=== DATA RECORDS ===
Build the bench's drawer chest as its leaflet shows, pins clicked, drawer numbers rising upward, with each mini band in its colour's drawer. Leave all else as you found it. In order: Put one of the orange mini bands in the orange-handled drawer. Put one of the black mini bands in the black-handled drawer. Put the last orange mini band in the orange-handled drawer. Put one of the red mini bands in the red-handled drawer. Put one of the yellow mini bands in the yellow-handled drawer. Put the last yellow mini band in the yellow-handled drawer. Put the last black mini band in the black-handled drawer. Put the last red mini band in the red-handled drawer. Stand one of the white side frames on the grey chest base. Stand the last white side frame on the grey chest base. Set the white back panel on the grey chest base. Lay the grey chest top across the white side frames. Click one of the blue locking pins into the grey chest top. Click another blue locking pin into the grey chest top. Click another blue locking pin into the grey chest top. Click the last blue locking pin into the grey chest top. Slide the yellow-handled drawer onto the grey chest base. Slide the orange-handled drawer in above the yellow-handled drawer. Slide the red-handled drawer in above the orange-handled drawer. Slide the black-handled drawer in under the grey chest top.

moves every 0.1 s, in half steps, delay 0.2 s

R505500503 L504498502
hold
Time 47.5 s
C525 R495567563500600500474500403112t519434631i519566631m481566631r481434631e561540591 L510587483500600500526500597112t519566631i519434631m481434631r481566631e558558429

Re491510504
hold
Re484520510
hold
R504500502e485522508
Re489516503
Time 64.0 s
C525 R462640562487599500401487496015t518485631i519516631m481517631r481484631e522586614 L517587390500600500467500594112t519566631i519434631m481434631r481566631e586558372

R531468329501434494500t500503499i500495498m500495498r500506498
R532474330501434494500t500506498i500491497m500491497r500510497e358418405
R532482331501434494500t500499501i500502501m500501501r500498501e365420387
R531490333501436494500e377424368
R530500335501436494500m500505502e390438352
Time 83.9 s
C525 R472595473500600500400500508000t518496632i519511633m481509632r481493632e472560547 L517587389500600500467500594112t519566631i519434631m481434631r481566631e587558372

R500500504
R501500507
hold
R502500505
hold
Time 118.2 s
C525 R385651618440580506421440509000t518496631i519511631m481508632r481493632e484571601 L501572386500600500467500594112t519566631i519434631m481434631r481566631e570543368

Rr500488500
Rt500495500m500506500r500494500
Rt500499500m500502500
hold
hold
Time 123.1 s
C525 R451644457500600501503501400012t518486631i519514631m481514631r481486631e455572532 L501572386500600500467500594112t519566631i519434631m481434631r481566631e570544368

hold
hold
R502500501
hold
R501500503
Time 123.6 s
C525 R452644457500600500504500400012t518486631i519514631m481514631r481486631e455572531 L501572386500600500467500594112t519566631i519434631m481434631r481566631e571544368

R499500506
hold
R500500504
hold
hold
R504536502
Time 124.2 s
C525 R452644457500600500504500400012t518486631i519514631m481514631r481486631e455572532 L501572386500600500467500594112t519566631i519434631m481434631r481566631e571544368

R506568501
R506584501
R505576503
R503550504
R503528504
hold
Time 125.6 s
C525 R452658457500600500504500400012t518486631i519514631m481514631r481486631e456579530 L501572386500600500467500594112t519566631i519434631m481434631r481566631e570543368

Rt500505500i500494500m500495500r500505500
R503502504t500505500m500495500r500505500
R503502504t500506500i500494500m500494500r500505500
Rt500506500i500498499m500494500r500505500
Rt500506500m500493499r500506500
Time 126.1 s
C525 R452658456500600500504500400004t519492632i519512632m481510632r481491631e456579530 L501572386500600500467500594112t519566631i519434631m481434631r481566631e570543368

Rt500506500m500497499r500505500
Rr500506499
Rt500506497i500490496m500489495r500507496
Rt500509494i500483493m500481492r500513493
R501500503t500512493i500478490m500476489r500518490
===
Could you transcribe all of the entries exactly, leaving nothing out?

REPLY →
Build the bench's drawer chest as its leaflet shows, pins clicked, drawer numbers rising upward, with each mini band in its colour's drawer. Leave all else as you found it. In order: Put one of the orange mini bands in the orange-handled drawer. Put one of the black mini bands in the black-handled drawer. Put the last orange mini band in the orange-handled drawer. Put one of the red mini bands in the red-handled drawer. Put one of the yellow mini bands in the yellow-handled drawer. Put the last yellow mini band in the yellow-handled drawer. Put the last black mini band in the black-handled drawer. Put the last red mini band in the red-handled drawer. Stand one of the white side frames on the grey chest base. Stand the last white side frame on the grey chest base. Set the white back panel on the grey chest base. Lay the grey chest top across the white side frames. Click one of the blue locking pins into the grey chest top. Click another blue locking pin into the grey chest top. Click another blue locking pin into the grey chest top. Click the last blue locking pin into the grey chest top. Slide the yellow-handled drawer onto the grey chest base. Slide the orange-handled drawer in above the yellow-handled drawer. Slide the red-handled drawer in above the orange-handled drawer. Slide the black-handled drawer in under the grey chest top.

moves every 0.1 s, in half steps, delay 0.2 s

R505500503 L504498502
hold
Time 47.5 s
C525 R495567563500600500474500403112t519434631i519566631m481566631r481434631e561540591 L510587483500600500526500597112t519566631i519434631m481434631r481566631e558558429

Re491510504
hold
Re484520510
hold
R504500502e485522508
Re489516503
Time 64.0 s
C525 R462640562487599500401487496015t518485631i519516631m481517631r481484631e522586614 L517587390500600500467500594112t519566631i519434631m481434631r481566631e586558372

R531468329501434494500t500503499i500495498m500495498r500506498
R532474330501434494500t500506498i500491497m500491497r500510497e358418405
R532482331501434494500t500499501i500502501m500501501r500498501e365420387
R531490333501436494500e377424368
R530500335501436494500m500505502e390438352
Time 83.9 s
C525 R472595473500600500400500508000t518496632i519511633m481509632r481493632e472560547 L517587389500600500467500594112t519566631i519434631m481434631r481566631e587558372

R500500504
R501500507
hold
R502500505
hold
Time 118.2 s
C525 R385651618440580506421440509000t518496631i519511631m481508632r481493632e484571601 L501572386500600500467500594112t519566631i519434631m481434631r481566631e570543368

Rr500488500
Rt500495500m500506500r500494500
Rt500499500m500502500
hold
hold
Time 123.1 s
C525 R451644457500600501503501400012t518486631i519514631m481514631r481486631e455572532 L501572386500600500467500594112t519566631i519434631m481434631r481566631e570544368

hold
hold
R502500501
hold
R501500503
Time 123.6 s
C525 R452644457500600500504500400012t518486631i519514631m481514631r481486631e455572531 L501572386500600500467500594112t519566631i519434631m481434631r481566631e571544368

R499500506
hold
R500500504
hold
hold
R504536502
Time 124.2 s
C525 R452644457500600500504500400012t518486631i519514631m481514631r481486631e455572532 L501572386500600500467500594112t519566631i519434631m481434631r481566631e571544368

R506568501
R506584501
R505576503
R503550504
R503528504
hold
Time 125.6 s
C525 R452658457500600500504500400012t518486631i519514631m481514631r481486631e456579530 L501572386500600500467500594112t519566631i519434631m481434631r481566631e570543368

Rt500505500i500494500m500495500r500505500
R503502504t500505500m500495500r500505500
R503502504t500506500i500494500m500494500r500505500
Rt500506500i500498499m500494500r500505500
Rt500506500m500493499r500506500
Time 126.1 s
C525 R452658456500600500504500400004t519492632i519512632m481510632r481491631e456579530 L501572386500600500467500594112t519566631i519434631m481434631r481566631e570543368

Rt500506500m500497499r500505500
Rr500506499
Rt500506497i500490496m500489495r500507496
Rt500509494i500483493m500481492r500513493
R501500503t500512493i500478490m500476489r500518490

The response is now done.